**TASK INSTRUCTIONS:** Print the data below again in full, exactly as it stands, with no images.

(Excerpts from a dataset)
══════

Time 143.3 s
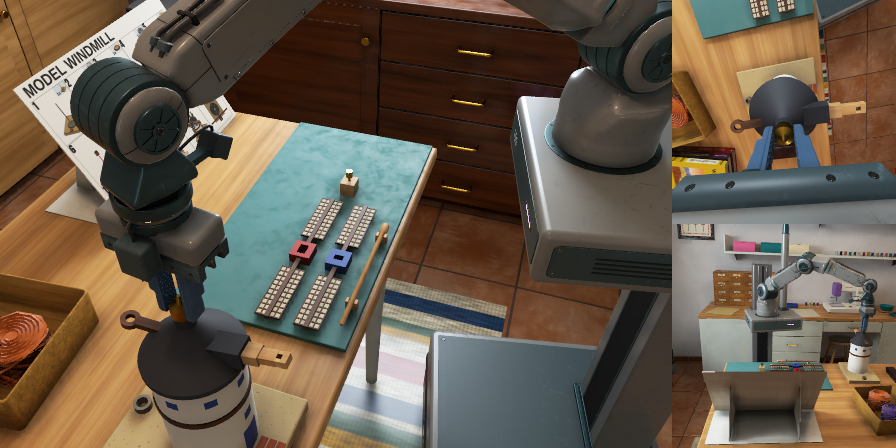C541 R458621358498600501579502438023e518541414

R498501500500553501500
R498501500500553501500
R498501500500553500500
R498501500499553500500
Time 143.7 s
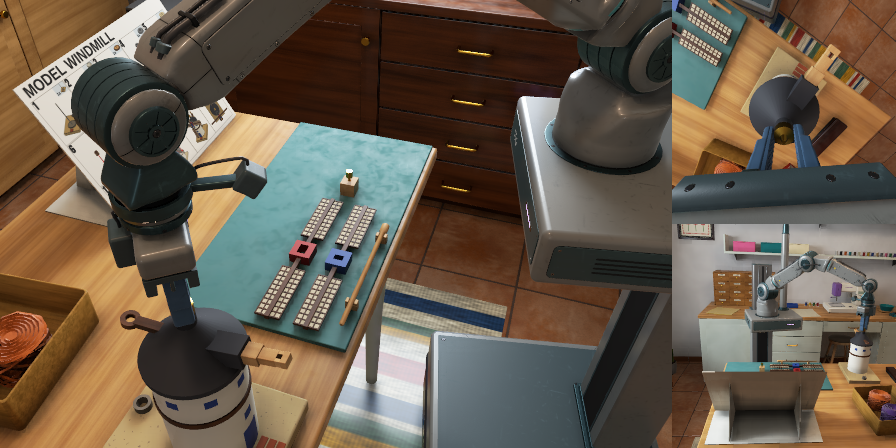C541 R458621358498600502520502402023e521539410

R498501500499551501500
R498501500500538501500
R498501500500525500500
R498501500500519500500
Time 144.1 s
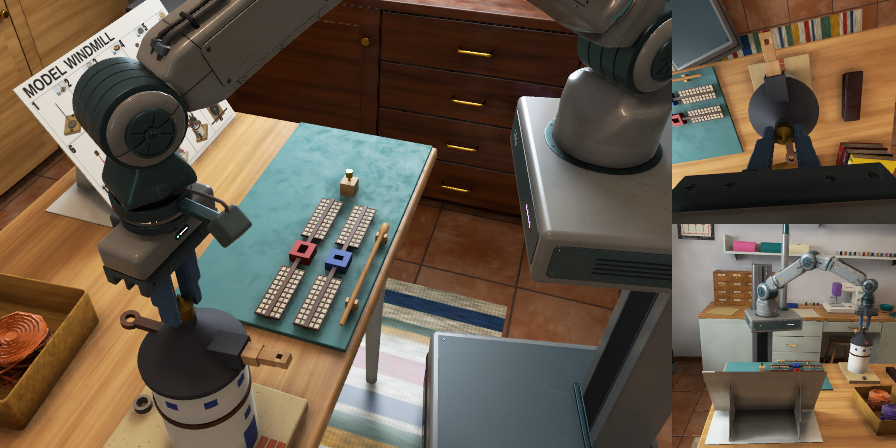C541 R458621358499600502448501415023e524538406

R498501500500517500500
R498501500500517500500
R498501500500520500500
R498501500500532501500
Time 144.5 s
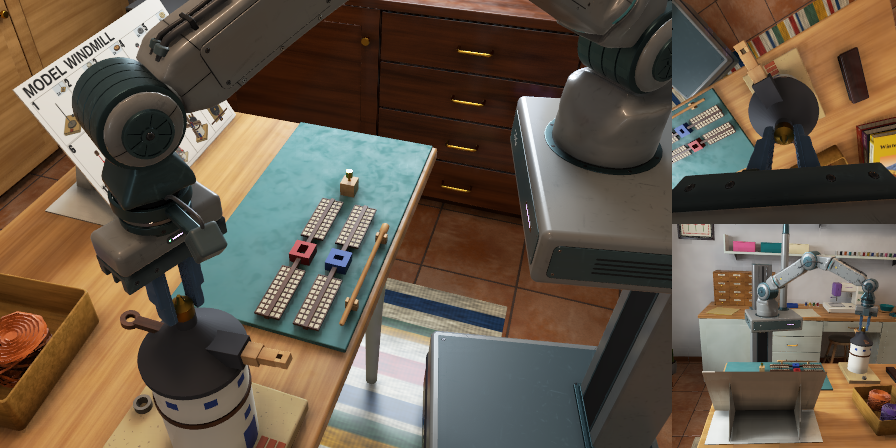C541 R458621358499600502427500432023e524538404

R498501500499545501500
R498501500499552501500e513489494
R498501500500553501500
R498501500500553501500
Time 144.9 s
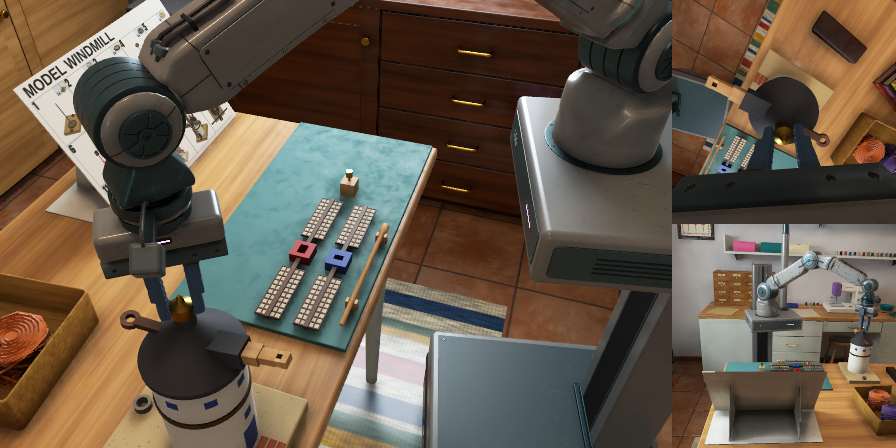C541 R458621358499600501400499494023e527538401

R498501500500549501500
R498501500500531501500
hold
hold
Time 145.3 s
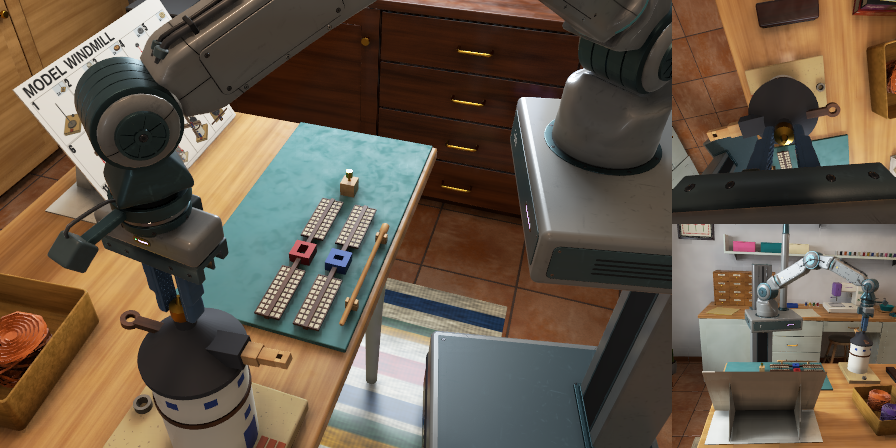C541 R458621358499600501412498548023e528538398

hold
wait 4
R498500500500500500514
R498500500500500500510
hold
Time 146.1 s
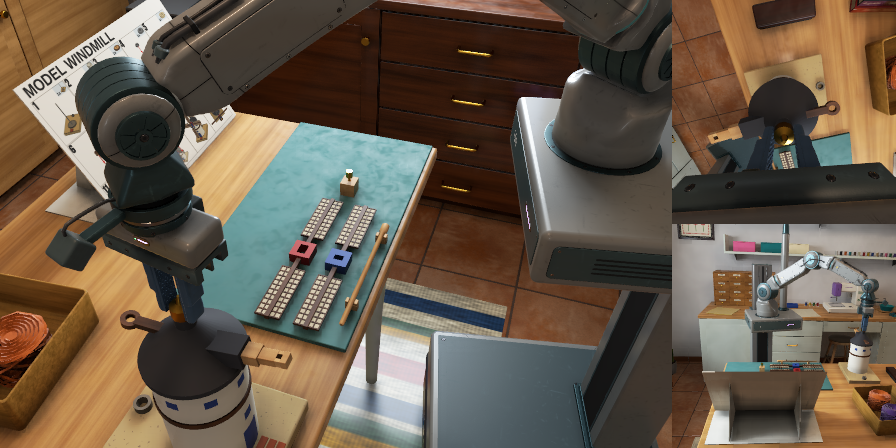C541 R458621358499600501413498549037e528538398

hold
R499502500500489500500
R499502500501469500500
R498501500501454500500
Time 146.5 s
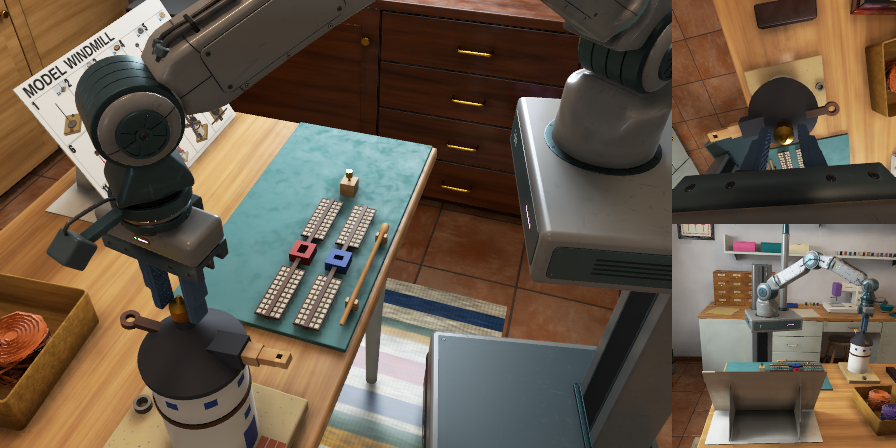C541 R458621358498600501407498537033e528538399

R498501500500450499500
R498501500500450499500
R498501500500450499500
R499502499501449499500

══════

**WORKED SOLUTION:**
Time 143.3 s
C541 R458621358498600501579502438023e518541414

R498501500500553501500
R498501500500553501500
R498501500500553500500
R498501500499553500500
Time 143.7 s
C541 R458621358498600502520502402023e521539410

R498501500499551501500
R498501500500538501500
R498501500500525500500
R498501500500519500500
Time 144.1 s
C541 R458621358499600502448501415023e524538406

R498501500500517500500
R498501500500517500500
R498501500500520500500
R498501500500532501500
Time 144.5 s
C541 R458621358499600502427500432023e524538404

R498501500499545501500
R498501500499552501500e513489494
R498501500500553501500
R498501500500553501500
Time 144.9 s
C541 R458621358499600501400499494023e527538401

R498501500500549501500
R498501500500531501500
hold
hold
Time 145.3 s
C541 R458621358499600501412498548023e528538398

hold
wait 4
R498500500500500500514
R498500500500500500510
hold
Time 146.1 s
C541 R458621358499600501413498549037e528538398

hold
R499502500500489500500
R499502500501469500500
R498501500501454500500
Time 146.5 s
C541 R458621358498600501407498537033e528538399

R498501500500450499500
R498501500500450499500
R498501500500450499500
R499502499501449499500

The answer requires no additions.